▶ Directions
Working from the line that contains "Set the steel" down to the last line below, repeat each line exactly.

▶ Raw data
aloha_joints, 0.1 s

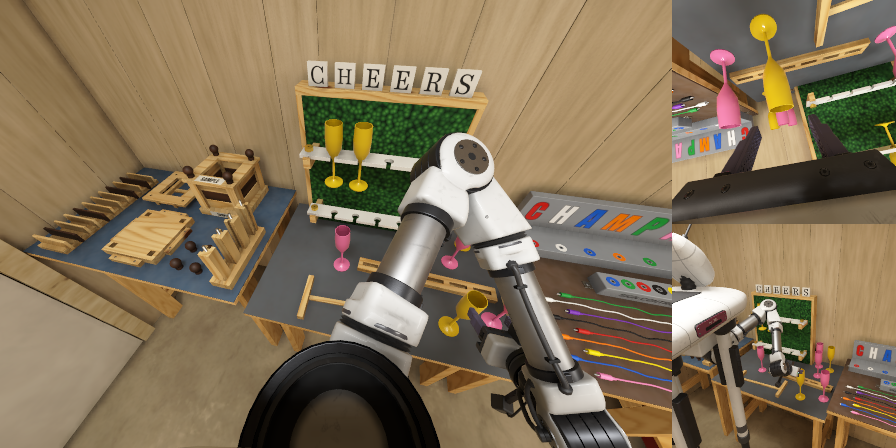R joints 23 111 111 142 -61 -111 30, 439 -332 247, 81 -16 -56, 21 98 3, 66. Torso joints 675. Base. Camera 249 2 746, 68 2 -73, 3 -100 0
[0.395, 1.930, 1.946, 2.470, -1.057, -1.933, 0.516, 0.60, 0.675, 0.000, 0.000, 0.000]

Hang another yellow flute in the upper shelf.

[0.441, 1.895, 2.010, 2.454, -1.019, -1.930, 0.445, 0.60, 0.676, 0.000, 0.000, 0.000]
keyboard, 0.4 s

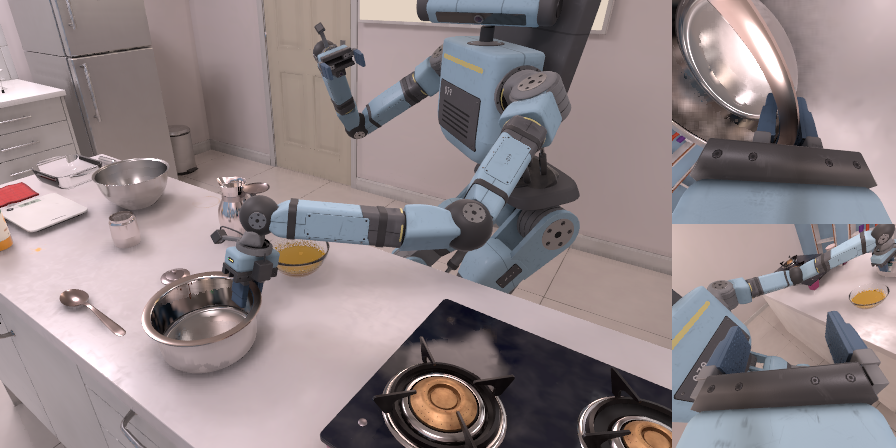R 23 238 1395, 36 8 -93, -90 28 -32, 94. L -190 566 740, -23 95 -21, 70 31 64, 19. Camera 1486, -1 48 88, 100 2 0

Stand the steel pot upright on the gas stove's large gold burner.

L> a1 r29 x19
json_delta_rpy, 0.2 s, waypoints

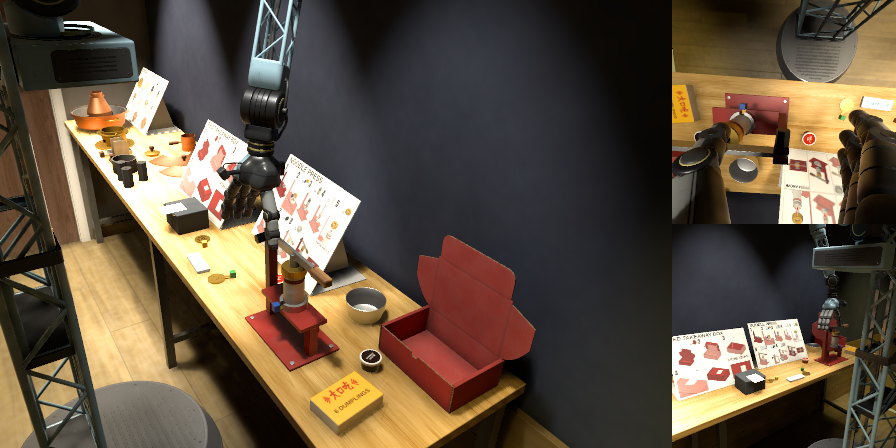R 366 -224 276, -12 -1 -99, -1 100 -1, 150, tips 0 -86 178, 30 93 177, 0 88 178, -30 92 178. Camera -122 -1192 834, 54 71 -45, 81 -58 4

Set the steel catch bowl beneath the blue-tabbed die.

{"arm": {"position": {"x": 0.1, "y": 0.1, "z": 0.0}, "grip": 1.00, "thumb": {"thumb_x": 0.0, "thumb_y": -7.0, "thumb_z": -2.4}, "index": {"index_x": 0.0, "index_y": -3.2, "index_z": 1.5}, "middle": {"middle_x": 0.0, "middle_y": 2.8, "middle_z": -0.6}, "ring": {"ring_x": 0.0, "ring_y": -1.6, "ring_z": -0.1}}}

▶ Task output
Set the steel catch bowl beneath the blue-tabbed die.

{"arm": {"position": {"x": 0.1, "y": 0.1, "z": 0.0}, "grip": 1.00, "thumb": {"thumb_x": 0.0, "thumb_y": -7.0, "thumb_z": -2.4}, "index": {"index_x": 0.0, "index_y": -3.2, "index_z": 1.5}, "middle": {"middle_x": 0.0, "middle_y": 2.8, "middle_z": -0.6}, "ring": {"ring_x": 0.0, "ring_y": -1.6, "ring_z": -0.1}}}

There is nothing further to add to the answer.